Следуя пресловутой концепции «двух планов», Вересаев устраняет из пушкинской биографии, как якобы не имеющие к ней отношения, те высшие и значительнейшие моменты, когда «душа поэта» в порывах вдохновенного творческого подъема взмывает ввысь «как пробудившийся орел», другими словами, лишает Пушкина-человека кровного и самого драгоценного его достояния — величайшего художественного гения. И вот под пером, точнее, пожалуй, анатомическим ножом Вересаева Пушкин чаще всего предстает как раз в том виде, в каком сам он, по приведенным мною его энергичным словам, не хотел бы видеть Байрона (большинство статей книги «В двух планах», в особенности статья «Пушкин и Евпраксия Вульф», которую — да будет прощена мне эта резкость — нельзя читать без отвращения; сюда же примыкают и многие страницы его широко известной книги-монтажа «Пушкин в жизни»). Но если концепция «двух планов» не вносит ничего не только хорошего, но и верного в наши представления о личности Пушкина и его биографии, то еще в меньшей степени способствует она правильному пониманию пушкинского творчества. Отделяя от реальной действительности художественные создания «поэта действительности» (известная формула пушкинского самоопределения; XI, 104), рассматривая их в отрыве от биографических и общественных реалий, Вересаев приходит к «ошеломляющим», по его собственным словам, выводам.
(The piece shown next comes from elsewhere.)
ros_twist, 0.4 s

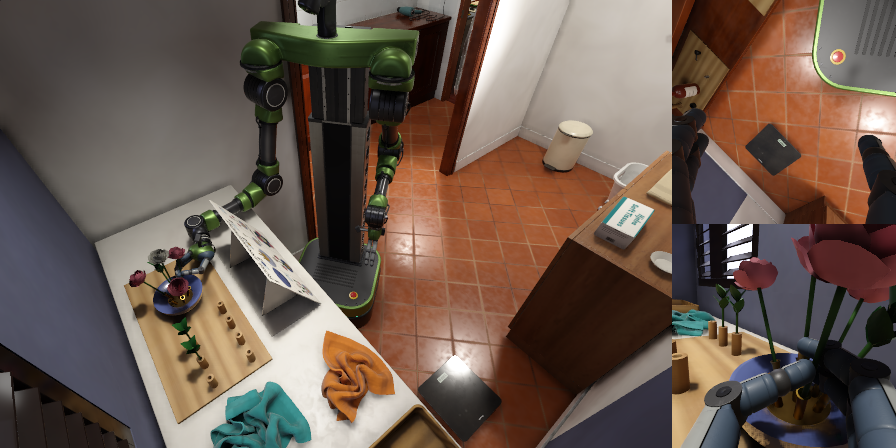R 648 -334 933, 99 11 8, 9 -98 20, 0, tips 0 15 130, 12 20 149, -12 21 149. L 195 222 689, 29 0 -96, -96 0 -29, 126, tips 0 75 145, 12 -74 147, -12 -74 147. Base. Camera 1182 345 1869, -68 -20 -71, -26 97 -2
Великий акт поэтического и одновременно гражданского самосознания поэта — его стихотворение о «памятнике нерукотворном» — в истолковании Вересаева оказывается не чем иным, как всего лишь литературной пародией (111–118). Слова, вкладываемые Пушкиным в уста Моцарта о «несовместности» гения и злодейства, никакого этического содержания в себе якобы не заключают. Несовместимы же, по Вересаеву, для Пушкина «две указанные стихии потому, что злодейство тоже есть жизненное творчество… для этого потребна энергия, внимание к жизни, вкладывание в нее своих сил», а Пушкину якобы присуще «пренебрежительное и глубоко равнодушное отношение к реальной жизни», до которой «поэту нет и не может быть никакого дела» и от которой он спасается в процессе своего творчества в «мир светлых привидений» (156–158). Подобным же образом истолковываются Вересаевым и «Пророк», и послание к Керн («Я помню чудное мгновенье…»), и многое другое.
2
3
4
В книге «Пушкин в жизни» (М. — Л., «Academia», 1932) Вересаев приводит лишь тот отрывок из письма, в котором поэт говорит о необходимости для него учиться английскому языку (стр. 190).